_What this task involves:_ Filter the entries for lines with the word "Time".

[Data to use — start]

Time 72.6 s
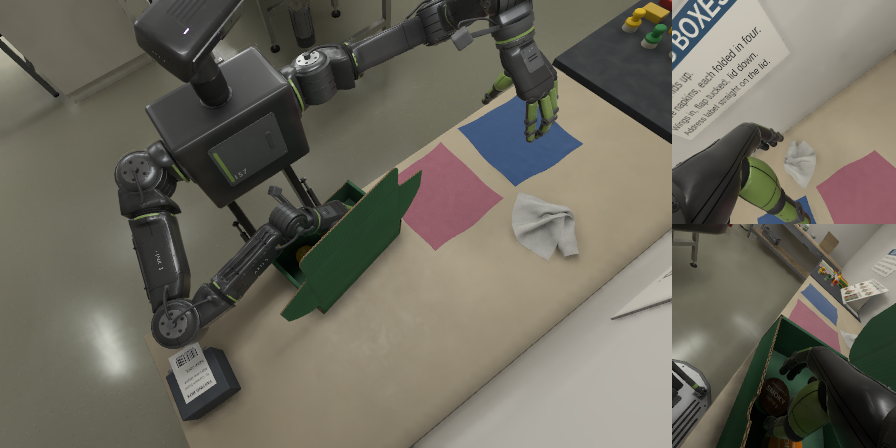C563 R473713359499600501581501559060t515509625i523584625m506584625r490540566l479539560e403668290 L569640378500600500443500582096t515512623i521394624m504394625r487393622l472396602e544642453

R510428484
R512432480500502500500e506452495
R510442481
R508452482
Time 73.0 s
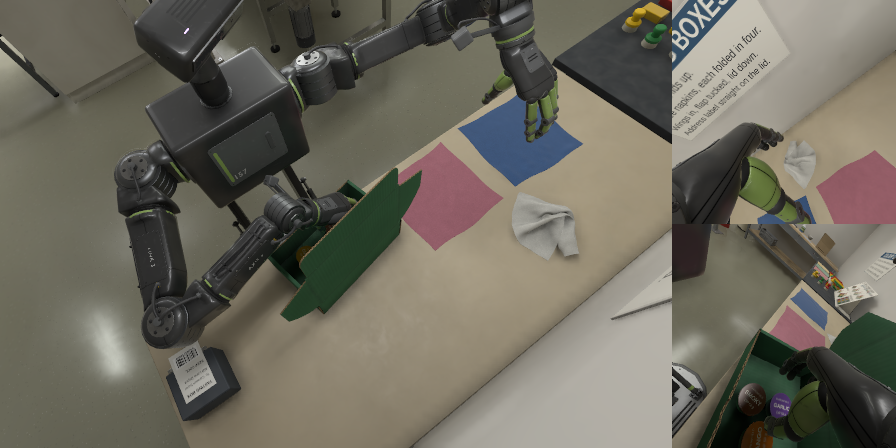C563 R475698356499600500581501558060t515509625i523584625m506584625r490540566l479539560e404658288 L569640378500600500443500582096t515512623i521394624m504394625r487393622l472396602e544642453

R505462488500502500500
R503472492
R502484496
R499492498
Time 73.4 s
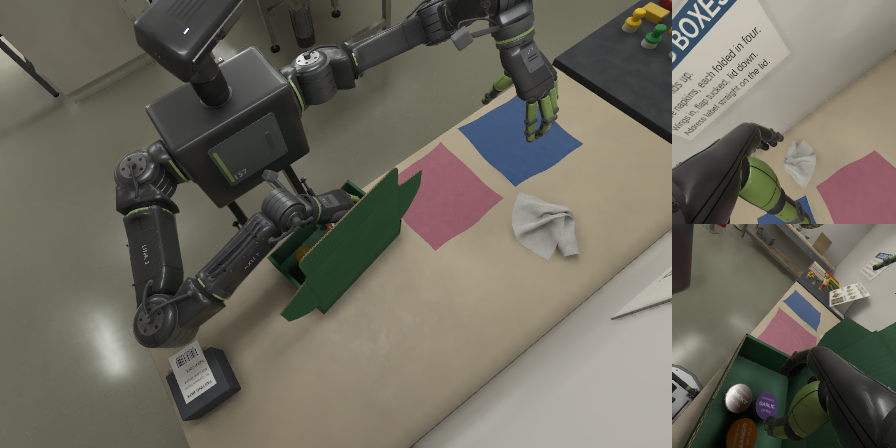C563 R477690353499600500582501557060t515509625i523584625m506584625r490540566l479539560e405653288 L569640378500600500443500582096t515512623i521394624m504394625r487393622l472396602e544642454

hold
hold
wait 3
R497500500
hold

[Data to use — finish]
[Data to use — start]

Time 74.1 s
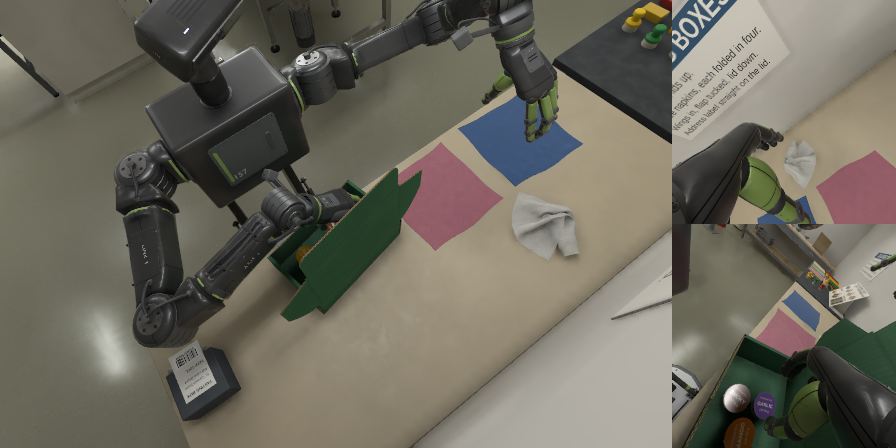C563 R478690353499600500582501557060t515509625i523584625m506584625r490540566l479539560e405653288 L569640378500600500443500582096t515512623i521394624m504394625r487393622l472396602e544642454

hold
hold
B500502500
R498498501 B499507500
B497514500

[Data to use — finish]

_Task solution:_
Time 72.6 s
Time 73.0 s
Time 73.4 s
Time 74.1 s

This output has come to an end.